The Russian Central Bank meets today and may be able to pull off the rate cut and see the RUB higher, given the risk sentiment improvement of the last couple of days.
Chart: EURCHF
EURCHF has traded heavily through thick and thin and a possibly dovish ECB may have some fretting the risk of further downside, but safe haven factors may be a more important driver in the near term. Further consolidation there – for example, bond yields backing up a bit, could finally drive a chunkier consolidation here than we have seen in a while.
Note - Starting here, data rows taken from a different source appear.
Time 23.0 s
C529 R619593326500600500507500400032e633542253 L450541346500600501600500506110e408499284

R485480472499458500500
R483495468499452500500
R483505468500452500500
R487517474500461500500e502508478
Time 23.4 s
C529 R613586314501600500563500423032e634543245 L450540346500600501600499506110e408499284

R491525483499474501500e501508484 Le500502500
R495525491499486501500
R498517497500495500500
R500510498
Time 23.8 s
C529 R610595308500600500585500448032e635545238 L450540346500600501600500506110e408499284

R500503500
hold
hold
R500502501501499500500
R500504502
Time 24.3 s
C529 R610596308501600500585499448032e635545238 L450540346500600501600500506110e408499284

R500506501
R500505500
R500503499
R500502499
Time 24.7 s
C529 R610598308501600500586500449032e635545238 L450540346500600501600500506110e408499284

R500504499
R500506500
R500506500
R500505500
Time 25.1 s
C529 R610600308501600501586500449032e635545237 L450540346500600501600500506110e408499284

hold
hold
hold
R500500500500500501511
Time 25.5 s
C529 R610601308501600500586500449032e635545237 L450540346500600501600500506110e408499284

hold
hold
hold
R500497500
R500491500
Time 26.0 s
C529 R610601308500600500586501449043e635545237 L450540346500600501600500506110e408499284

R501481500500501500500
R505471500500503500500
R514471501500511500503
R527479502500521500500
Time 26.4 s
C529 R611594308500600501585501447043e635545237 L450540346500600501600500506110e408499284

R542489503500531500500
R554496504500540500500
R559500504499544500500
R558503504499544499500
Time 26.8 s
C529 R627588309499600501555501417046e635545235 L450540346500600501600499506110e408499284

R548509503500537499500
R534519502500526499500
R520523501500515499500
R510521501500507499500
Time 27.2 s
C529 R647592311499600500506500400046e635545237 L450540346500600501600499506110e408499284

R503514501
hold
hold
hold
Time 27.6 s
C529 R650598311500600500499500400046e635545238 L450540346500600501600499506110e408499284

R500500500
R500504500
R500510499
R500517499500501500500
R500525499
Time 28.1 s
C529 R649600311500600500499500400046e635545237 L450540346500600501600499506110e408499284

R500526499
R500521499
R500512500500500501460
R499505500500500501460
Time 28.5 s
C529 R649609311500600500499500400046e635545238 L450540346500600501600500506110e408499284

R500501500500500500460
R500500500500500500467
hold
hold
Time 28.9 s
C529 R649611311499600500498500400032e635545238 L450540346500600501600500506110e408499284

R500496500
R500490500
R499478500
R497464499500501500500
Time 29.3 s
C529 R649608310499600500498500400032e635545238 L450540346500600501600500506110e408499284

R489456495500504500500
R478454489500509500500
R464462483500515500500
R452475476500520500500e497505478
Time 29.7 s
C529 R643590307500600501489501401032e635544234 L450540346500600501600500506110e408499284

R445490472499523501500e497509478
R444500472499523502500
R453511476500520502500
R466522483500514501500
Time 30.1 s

The first major resistance is the psychological 1.1000 area, but a mere 38.2% retracement of the entire last down-wave doesn’t come in until 1.1065.
The G-10 rundown
USD – the USD under pressure here almost across the board (notably exception the JPY, which is even weaker) and good US data today could ironically help to continue to drive a weaker USD.
EUR – EURUSD bears uncomfortable if we can’t hold below yesterday’s close on the close of the week today, fears of a dovish ECB next Thursday notwithstanding.
JPY – traders fleeing safe haven on the recovery in risk sentiment, making the JPY one of the weakest currencies at the moment. The 107.00 are in USDJPY is rather important for whether USD or JPY is weakest.
GBP – the latest idea for the parliamentary opponents to Boris Johnson is to aim for late October for UK elections, while Johnson holds out hopes for the mid-October poll. GBP in a holding pattern.
CHF – the franc looks far too strong given where markets are otherwise – room for consolidation in EURCHF back to 1.1000-1.1100.
AUD – AUDUSD challenging the first important resistance around 0.6830 ahead of the US jobs report, but plenty of more wood to chop for a full chart reversal (closer to 0.7000 needed.)
CAD – more open minded for the potential to challenge 1.3000 if risk sentiment continues to improve from here.
NZD – upstart NZD has more room to run versus the USD before running into major resistance versus the USD – starting with 0.6485-0.6500 area.
SEK – the Riksbank helping SEK to the upside by maintaining its bias to hike, but the backdrop of improved sentiment doing the heavier lifting and a continuation of yesterday’s developments could help EURSEK finally put in a heavier consolidation, as far as 10.50.
NOK – EURNOK finding more separation from 10.00, but the sell-off doesn’t pick up more significance until working through 9.90 and really more like 9.80-9.75. The backdrop move away from safe havens is supportive here, as long as it lasts.